GUEST EDITORIAL

Breaking the gridlock

9/7/2012

The next president's biggest challenge will be putting the nation's long-term finances on sounder footing. The failure to do so is the major shortcoming of President Obama's first term. How he analyzes that failure, and how he would hope to do better in a second term, are key topics for the rest of the campaign.

Mr. Obama took office amid a financial crisis that demanded emergency measures, not attention to long-term debt. After he responded with a stimulus bill, he then chose to put his political capital into a bill that was intended to extend health insurance to millions of Americans and to begin to control health-care costs.
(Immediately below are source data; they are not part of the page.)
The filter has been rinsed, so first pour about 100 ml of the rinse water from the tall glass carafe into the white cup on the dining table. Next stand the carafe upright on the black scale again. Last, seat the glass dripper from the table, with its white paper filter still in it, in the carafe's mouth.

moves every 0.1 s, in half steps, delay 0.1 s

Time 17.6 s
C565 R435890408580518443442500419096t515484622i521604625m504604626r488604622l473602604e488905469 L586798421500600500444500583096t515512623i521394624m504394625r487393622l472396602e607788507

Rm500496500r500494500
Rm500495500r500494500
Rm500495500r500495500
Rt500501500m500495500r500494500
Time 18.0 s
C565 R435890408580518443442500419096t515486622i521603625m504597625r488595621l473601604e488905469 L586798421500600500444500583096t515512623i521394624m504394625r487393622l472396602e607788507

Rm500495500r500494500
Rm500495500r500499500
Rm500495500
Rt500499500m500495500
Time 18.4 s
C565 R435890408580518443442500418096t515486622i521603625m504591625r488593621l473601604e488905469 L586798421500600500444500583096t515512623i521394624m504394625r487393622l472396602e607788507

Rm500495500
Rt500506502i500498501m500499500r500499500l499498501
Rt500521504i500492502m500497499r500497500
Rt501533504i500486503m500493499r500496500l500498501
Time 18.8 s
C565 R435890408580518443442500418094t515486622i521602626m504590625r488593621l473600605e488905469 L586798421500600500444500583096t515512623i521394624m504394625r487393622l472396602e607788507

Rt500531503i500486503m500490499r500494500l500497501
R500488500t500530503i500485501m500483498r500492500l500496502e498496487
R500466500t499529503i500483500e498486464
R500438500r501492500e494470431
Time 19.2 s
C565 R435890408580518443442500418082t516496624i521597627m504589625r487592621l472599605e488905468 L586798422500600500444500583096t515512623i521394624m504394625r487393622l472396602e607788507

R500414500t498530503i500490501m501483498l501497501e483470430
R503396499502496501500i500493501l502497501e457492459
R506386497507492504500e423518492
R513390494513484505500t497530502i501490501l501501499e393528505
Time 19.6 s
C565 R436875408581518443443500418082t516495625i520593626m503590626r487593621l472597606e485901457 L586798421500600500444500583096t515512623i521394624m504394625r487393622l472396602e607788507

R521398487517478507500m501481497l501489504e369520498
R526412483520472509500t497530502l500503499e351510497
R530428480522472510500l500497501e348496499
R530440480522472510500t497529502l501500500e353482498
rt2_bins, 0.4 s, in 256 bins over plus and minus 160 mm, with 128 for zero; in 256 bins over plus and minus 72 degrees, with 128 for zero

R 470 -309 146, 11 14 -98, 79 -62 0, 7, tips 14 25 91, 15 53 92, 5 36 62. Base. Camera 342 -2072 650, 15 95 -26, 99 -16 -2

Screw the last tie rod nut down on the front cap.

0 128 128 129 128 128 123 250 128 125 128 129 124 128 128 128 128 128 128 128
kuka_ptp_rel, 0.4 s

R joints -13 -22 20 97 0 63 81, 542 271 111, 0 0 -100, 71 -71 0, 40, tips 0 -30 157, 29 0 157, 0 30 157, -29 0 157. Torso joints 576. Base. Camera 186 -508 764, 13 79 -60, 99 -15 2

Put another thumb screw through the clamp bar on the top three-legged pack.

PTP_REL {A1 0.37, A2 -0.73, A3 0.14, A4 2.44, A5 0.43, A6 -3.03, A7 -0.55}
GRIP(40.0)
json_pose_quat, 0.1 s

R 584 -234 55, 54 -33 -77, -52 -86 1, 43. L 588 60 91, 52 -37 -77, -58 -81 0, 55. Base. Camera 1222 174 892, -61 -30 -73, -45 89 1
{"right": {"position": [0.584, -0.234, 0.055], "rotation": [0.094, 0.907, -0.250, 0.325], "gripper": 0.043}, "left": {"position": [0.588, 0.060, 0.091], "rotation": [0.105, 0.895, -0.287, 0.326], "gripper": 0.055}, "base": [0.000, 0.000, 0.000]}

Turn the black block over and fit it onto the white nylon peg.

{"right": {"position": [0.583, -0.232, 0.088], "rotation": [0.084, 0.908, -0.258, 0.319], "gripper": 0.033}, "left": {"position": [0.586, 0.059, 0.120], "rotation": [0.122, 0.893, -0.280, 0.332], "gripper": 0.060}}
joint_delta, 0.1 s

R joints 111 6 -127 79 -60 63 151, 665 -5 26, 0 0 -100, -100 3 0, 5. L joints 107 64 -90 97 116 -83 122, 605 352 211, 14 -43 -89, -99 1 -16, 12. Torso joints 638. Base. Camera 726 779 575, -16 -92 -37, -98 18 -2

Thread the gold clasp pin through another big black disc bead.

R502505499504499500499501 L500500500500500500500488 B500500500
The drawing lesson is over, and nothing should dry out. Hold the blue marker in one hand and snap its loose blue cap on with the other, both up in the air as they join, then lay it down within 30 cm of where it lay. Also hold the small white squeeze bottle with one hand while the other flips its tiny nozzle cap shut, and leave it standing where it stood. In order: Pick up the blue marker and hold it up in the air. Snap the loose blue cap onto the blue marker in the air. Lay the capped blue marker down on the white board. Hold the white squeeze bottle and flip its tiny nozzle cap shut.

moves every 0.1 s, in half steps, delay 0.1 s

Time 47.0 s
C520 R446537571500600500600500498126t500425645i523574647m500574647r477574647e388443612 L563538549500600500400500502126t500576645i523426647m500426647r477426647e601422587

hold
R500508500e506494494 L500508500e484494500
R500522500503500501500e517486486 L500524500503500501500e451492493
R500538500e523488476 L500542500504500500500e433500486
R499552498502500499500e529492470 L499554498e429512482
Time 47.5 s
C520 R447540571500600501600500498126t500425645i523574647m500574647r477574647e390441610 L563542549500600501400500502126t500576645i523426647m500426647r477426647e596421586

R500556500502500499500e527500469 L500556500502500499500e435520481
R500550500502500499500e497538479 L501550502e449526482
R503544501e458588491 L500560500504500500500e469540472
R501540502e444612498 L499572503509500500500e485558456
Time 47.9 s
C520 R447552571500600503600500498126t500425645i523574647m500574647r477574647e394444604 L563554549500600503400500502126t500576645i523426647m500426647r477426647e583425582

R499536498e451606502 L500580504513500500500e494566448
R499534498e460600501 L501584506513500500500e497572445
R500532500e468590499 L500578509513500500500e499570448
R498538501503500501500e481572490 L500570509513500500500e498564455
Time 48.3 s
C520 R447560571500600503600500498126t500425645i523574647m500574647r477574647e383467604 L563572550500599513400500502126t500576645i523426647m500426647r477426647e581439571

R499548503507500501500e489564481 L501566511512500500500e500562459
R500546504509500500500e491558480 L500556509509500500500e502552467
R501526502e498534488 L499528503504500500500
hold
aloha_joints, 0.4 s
He pledged during the fight over that bill to pivot afterward to promoting fiscal soundness. But that never happened, as proposed compromises with Republicans in Congress dissolved in acrimony.

This week, Obama senior adviser Valerie Jarrett blamed Washington gridlock on Republican intransigence. She said Mr. Obama's failure was in not sufficiently enlisting public opinion to pressure GOP lawmakers, whose positions, she said, "ignored their constituents."

New York Sen. Charles Schumer, a leader of the Democrats, agreed that Mr. Obama had put too much energy into seeking compromise with Republicans. In a second term, Mr. Schumer said, the President "will go to the public more."

If these statements reflect Mr. Obama's plans, we worry about the chances of greater accomplishment in the second term than in the first. Republicans' bullheadedness, particularly in their doctrinaire opposition to revenue increases, has been a major obstacle to progress. If Mr. Obama wins, a crucial question will be whether defeat nudges Republicans to moderate their positions, or whether they decide that nominee Mitt Romney was not ideological enough.

But Mr. Obama wasn't faultless. Even when conservative Republicans such as Sen. Tom Coburn of Oklahoma signaled a willingness to deal, the President failed to show the leadership that might have made something happen.

Most members of Congress, thanks to skewed redistricting and voter self-sorting, live in safe districts. They are reasonably immune to pressure from the opposing party -- and more fearful of a primary challenge from their party's flank.

And the nation's voters are divided. A "mandate election" is unlikely, because neither party enjoys a clear advantage.

Any solution to the fiscal crisis is going to require compromise. No matter who is in charge, taxes will have to go up and entitlements will have to be scaled back. The math doesn't work any other way.

These aren't the kind of reforms that lend themselves to populist, call-your-congressman campaigns. They will be politically unpopular, and can be executed only if Republicans and Democrats hold hands and jump together.

A public campaign could be helpful, if it's designed to educate voters about why the nation's future depends on painful trade-offs. But the will and fortitude to make those trade-offs will matter more.